Cohorts of 25 teachers will participate each year, based on content appropriate to their grade level, with an additional 20 teachers per year having access to workshops and summer institutes. The participants will explore historical turning points, key individuals and founding documents through four interconnected themes: the setting, the stories of the people, the government policies and Western influence on the nation as a whole. Teachers will learn research techniques, use of primary source documents, lesson development and evaluation. Their visits to local and distant sites will help teachers better understand the content they teach. Participants will develop rigorous, standards-based lesson plans to be disseminated through presentations at professional conferences and at special professional development events sponsored by the project. In addition, the project Web site will house model lesson plans, recorded lectures and presentations, and other resources for content and pedagogy.

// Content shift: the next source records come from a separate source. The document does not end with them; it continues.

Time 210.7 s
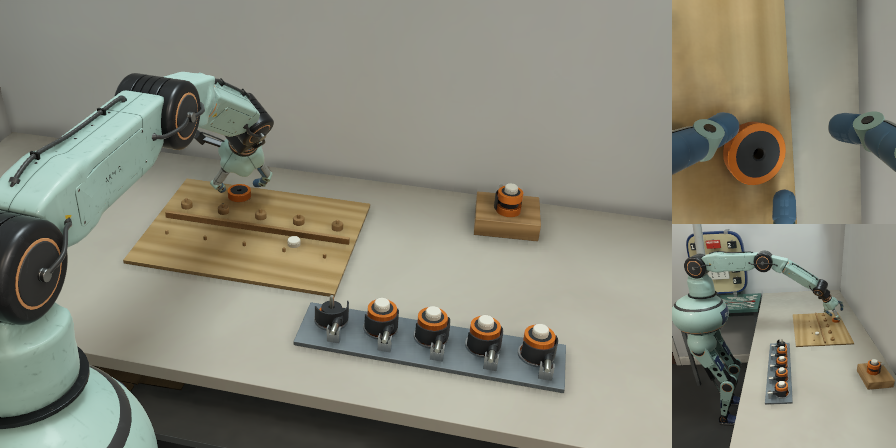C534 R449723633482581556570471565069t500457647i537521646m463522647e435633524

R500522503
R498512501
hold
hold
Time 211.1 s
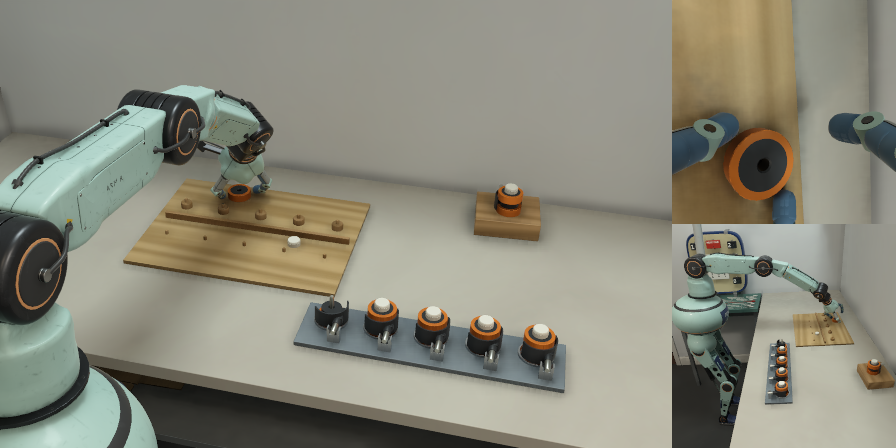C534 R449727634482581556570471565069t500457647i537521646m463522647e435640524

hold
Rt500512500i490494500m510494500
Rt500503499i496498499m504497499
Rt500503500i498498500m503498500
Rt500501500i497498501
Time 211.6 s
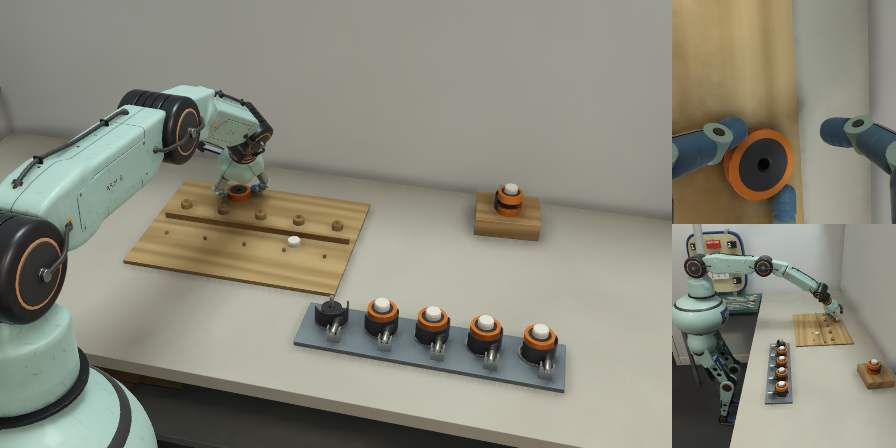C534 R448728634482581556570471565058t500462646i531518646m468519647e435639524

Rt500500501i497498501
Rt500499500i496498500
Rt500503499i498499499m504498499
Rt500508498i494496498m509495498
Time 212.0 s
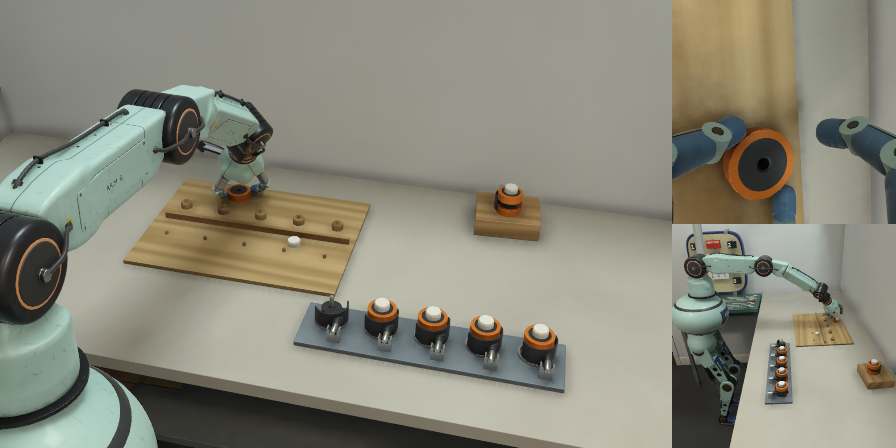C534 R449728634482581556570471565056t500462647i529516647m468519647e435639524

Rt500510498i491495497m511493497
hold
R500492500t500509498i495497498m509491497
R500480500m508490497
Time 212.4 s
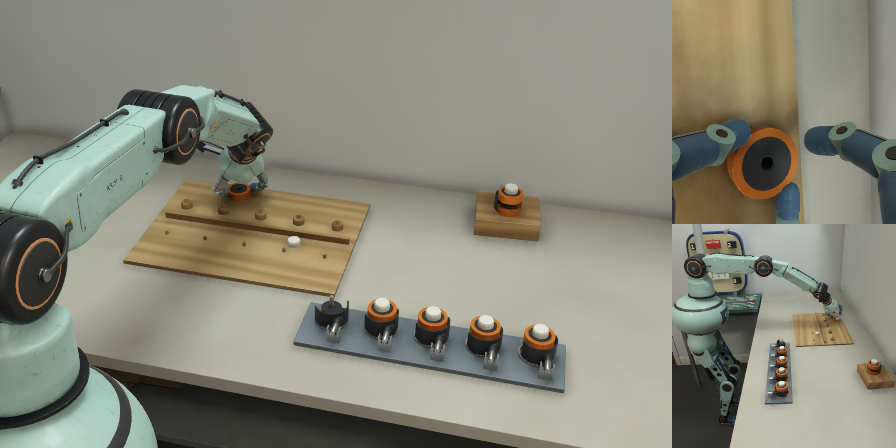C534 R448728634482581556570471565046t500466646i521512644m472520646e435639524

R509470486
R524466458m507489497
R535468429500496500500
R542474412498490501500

Project TAH-21: Teaching American History in the 21st Century

Abstract

All six of the countywide, southwestern West Virginia districts involved in this project have failed to achieve Adequate Yearly Progress for three or more consecutive years. Two districts are in corrective action, and 18 of the region's elementary, middle, and high schools have been identified as in need of improvement. Project TAH-21 will engage teachers and administrators in learning communities focused on American history, led by Marshall University professors. Two-hour monthly meetings will develop content knowledge and employ lesson study to support instructional skills. Online courses, 1-day mini-institutes, 3-day summer field experiences, and weeklong intensive summer institutes will help teachers develop content knowledge, history thinking skills, and history Habits of Mind. Each year, a new cohort of 30 teachers will participate, and project staff will recruit first from schools that are most in need of improvement. Project TAH-21 aims to link history content, curriculum design, and instruction within a comprehensive American history plan. Teachers will review and analyze original, core documents in a setting that models the strategy for use with students and Professional Learning Communities will foster sustained and purposeful conversations about teaching practice and content delivery. When the grant ends, the project will continue through Professional Learning Communities, ongoing access to online courses on American history topics, and a living Web site of resources for teachers.

McAllen ISD Project TEACH

Abstract

McAllen Independent School District in southern Texas serves mostly Hispanic students, a fourth of whom are classified as English Language Learners. Five of the district's 34 schools have not achieved Adequate Yearly Progress: the average Texas Assessment of Knowledge and Skills (TAKS) score for these five schools is 55 percent, compared to the state average of 72 percent. Most history teachers in the district have minimal credentials in the subject area and few opportunities for professional development. McAllen ISD Project TEACH (Teachers Engaged in American Culture and History) will target low-performing schools and engage 50 teachers annually in four 2-day colloquia, eight 3-hour seminars, and a 4-day summer institute. At least half of the teachers will participate in a 5-day historical site visit each year. The project will also provide support and tuition for five participants interested in pursuing a master's degree in American history. Themes explored in Project TEACH will include complex political, economic, and social dynamics that have shaped America from colonial times through the present. Through training, observation, and feedback, teachers will implement an instructional strategy called document-based questioning. Participating teachers will also share their work with colleagues face-to-face and online, mentor other history teachers, and use Texas's Web-based curriculum management tool to align classroom instruction to district curriculum. The teachers will create thematic "toolbox libraries" for classroom use.